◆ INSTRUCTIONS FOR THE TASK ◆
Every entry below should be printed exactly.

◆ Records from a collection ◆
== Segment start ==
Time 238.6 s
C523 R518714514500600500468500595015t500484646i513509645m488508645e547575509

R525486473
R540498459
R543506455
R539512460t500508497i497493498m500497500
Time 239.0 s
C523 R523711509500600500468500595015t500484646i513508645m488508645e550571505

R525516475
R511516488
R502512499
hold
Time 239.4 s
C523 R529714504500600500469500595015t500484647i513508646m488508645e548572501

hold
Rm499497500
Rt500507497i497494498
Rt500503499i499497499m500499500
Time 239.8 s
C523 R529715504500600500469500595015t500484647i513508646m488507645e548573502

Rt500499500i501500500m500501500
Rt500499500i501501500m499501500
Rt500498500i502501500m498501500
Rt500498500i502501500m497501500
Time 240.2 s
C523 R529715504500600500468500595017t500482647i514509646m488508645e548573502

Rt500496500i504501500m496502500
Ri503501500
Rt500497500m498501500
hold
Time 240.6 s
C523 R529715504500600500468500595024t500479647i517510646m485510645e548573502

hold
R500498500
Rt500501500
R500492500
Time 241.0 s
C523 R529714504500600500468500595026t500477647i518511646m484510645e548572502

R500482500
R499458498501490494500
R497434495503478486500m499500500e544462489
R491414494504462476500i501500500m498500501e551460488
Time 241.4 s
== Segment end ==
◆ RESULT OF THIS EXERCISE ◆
Time 238.6 s
C523 R518714514500600500468500595015t500484646i513509645m488508645e547575509

R525486473
R540498459
R543506455
R539512460t500508497i497493498m500497500
Time 239.0 s
C523 R523711509500600500468500595015t500484646i513508645m488508645e550571505

R525516475
R511516488
R502512499
hold
Time 239.4 s
C523 R529714504500600500469500595015t500484647i513508646m488508645e548572501

hold
Rm499497500
Rt500507497i497494498
Rt500503499i499497499m500499500
Time 239.8 s
C523 R529715504500600500469500595015t500484647i513508646m488507645e548573502

Rt500499500i501500500m500501500
Rt500499500i501501500m499501500
Rt500498500i502501500m498501500
Rt500498500i502501500m497501500
Time 240.2 s
C523 R529715504500600500468500595017t500482647i514509646m488508645e548573502

Rt500496500i504501500m496502500
Ri503501500
Rt500497500m498501500
hold
Time 240.6 s
C523 R529715504500600500468500595024t500479647i517510646m485510645e548573502

hold
R500498500
Rt500501500
R500492500
Time 241.0 s
C523 R529714504500600500468500595026t500477647i518511646m484510645e548572502

R500482500
R499458498501490494500
R497434495503478486500m499500500e544462489
R491414494504462476500i501500500m498500501e551460488
Time 241.4 s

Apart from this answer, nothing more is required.